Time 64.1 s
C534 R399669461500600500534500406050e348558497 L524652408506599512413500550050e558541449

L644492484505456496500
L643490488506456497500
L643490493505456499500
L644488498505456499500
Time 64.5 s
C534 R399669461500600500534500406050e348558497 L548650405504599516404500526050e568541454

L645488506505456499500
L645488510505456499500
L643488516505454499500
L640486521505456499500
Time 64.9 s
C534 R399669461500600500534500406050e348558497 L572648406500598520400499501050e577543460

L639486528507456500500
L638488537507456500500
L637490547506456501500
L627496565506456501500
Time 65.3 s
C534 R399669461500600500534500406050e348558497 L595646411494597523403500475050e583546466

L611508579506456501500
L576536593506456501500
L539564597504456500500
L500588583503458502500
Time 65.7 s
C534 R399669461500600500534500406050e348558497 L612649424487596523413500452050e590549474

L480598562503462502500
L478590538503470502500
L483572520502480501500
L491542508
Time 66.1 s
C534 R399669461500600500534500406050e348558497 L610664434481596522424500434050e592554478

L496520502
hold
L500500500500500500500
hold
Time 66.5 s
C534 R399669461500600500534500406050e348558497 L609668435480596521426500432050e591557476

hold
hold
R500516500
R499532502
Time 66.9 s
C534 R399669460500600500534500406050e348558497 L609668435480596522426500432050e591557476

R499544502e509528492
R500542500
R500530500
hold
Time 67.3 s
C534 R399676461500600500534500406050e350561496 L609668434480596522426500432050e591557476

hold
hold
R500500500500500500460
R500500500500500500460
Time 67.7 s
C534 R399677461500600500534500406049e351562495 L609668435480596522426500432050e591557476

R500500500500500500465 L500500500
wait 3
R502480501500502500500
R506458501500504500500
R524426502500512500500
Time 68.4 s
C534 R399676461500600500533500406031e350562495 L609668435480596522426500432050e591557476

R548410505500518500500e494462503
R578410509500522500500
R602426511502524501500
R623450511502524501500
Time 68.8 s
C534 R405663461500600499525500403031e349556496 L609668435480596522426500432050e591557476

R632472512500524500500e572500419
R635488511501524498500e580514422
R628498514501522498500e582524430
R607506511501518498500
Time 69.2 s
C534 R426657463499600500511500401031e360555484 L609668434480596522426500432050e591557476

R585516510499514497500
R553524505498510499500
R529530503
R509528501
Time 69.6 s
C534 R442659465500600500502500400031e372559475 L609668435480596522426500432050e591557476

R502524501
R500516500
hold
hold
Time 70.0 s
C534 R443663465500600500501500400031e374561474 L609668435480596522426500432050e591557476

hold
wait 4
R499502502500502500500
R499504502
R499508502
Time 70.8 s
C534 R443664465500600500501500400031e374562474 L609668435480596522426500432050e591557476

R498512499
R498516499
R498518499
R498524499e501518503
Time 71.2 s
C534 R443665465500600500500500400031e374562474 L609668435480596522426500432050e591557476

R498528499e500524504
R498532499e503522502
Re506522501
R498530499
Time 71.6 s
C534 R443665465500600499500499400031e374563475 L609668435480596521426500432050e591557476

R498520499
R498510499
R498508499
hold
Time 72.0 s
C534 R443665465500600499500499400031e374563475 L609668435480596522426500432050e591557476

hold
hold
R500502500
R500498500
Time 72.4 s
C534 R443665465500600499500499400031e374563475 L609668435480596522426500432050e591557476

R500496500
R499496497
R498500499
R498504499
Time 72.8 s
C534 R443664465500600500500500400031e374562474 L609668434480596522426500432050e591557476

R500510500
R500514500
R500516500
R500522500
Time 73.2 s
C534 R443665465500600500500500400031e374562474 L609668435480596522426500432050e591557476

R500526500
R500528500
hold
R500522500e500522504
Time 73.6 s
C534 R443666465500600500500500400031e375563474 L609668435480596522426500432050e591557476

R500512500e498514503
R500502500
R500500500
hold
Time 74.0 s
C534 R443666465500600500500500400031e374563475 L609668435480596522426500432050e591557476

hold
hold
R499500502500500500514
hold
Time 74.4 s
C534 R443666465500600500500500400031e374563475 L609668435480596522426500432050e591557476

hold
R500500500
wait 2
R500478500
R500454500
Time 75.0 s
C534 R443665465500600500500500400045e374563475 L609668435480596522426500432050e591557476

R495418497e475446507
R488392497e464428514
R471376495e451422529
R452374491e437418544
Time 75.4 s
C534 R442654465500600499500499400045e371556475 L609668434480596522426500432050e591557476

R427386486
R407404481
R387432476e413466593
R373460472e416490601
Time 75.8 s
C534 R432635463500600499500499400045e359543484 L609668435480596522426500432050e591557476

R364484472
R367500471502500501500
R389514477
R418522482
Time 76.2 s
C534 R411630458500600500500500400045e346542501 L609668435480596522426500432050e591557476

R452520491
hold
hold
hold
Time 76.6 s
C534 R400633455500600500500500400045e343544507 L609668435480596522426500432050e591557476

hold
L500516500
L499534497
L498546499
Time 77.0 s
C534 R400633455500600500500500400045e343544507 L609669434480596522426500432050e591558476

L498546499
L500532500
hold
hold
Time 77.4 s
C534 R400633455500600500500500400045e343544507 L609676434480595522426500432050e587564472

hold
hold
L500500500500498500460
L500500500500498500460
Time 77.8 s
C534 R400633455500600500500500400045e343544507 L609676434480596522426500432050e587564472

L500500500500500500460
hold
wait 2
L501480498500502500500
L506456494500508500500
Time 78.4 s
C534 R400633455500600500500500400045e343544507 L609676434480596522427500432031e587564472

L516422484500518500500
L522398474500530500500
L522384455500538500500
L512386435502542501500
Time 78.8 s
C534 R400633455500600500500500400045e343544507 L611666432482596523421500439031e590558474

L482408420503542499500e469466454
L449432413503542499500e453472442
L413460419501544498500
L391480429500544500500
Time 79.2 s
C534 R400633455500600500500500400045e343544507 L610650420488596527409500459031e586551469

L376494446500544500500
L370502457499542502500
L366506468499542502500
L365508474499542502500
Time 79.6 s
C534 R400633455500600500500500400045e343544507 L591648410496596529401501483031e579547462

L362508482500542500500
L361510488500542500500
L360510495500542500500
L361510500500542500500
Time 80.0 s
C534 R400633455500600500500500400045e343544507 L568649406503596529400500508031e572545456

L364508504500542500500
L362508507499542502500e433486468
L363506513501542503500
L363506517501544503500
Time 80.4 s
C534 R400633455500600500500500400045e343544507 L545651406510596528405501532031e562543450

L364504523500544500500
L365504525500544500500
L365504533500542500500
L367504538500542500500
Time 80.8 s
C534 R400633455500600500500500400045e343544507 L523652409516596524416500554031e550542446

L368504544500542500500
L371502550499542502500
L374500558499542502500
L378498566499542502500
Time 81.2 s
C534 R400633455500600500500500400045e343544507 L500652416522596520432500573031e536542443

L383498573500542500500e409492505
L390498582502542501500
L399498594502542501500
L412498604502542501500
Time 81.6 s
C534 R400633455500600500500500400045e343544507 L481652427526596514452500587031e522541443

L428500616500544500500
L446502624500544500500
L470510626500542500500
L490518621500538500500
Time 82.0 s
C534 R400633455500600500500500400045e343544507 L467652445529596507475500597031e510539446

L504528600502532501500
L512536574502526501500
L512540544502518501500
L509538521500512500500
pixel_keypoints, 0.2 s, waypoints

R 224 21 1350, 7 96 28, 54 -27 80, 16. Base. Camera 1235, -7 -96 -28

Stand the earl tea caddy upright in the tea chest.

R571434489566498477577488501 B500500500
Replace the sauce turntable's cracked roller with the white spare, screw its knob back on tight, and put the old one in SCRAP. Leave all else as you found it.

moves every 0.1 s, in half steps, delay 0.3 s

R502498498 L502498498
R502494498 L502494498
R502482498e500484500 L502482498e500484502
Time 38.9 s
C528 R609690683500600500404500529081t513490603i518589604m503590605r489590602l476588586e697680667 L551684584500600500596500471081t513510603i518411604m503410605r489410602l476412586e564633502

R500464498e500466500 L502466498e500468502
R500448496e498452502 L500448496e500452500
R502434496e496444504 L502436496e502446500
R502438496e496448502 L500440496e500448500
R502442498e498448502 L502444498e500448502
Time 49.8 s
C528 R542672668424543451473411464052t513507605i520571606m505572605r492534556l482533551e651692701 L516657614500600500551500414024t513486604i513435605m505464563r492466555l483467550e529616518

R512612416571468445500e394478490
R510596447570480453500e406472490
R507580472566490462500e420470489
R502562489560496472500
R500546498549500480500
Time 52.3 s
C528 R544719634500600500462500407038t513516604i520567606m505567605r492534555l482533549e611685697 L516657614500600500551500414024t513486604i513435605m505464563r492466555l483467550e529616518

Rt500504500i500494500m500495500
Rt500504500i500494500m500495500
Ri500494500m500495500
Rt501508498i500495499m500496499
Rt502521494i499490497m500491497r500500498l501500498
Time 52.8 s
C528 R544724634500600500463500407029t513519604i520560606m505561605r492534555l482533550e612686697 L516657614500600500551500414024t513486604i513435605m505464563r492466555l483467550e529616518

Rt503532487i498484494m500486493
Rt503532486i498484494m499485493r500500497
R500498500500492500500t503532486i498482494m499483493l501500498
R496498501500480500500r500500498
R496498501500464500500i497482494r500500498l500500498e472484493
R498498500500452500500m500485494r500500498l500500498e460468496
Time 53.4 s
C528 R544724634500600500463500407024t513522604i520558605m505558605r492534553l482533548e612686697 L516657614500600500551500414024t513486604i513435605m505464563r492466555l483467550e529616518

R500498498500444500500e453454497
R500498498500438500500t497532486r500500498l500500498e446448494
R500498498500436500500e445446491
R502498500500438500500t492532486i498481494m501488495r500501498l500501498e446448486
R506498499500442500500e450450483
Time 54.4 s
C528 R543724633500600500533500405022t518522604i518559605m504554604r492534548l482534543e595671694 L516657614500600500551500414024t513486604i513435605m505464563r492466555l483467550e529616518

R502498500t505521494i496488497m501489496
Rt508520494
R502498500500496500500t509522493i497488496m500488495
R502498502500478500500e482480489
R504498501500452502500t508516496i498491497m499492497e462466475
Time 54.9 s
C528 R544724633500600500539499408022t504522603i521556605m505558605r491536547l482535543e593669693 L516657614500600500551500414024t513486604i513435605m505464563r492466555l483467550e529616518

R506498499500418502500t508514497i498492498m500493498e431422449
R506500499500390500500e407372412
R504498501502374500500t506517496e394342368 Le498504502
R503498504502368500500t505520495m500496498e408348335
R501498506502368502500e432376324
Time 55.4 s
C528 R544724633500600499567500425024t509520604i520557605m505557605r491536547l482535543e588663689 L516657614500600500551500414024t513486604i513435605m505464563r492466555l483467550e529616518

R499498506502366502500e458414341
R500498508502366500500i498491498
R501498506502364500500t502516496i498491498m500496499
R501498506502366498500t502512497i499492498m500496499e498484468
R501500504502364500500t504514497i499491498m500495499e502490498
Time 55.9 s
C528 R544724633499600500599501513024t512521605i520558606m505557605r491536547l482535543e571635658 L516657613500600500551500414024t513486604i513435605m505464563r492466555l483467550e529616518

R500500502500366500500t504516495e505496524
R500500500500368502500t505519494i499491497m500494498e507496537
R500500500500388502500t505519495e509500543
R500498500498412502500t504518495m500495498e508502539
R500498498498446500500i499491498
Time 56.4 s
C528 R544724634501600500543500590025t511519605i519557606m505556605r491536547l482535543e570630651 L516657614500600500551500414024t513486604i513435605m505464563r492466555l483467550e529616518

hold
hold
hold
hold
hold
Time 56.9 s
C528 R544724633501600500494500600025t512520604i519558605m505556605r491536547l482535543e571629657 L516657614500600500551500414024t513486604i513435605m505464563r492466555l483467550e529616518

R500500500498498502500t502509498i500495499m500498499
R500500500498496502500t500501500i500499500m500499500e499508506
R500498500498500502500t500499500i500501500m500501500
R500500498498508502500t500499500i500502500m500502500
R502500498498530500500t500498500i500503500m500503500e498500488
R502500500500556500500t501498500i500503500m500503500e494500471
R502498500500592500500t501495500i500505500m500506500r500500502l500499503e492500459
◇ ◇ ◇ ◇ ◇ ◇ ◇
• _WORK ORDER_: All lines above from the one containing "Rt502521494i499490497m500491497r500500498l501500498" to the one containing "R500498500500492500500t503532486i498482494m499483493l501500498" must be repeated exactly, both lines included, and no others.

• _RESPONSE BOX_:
Rt502521494i499490497m500491497r500500498l501500498
Time 52.8 s
C528 R544724634500600500463500407029t513519604i520560606m505561605r492534555l482533550e612686697 L516657614500600500551500414024t513486604i513435605m505464563r492466555l483467550e529616518

Rt503532487i498484494m500486493
Rt503532486i498484494m499485493r500500497
R500498500500492500500t503532486i498482494m499483493l501500498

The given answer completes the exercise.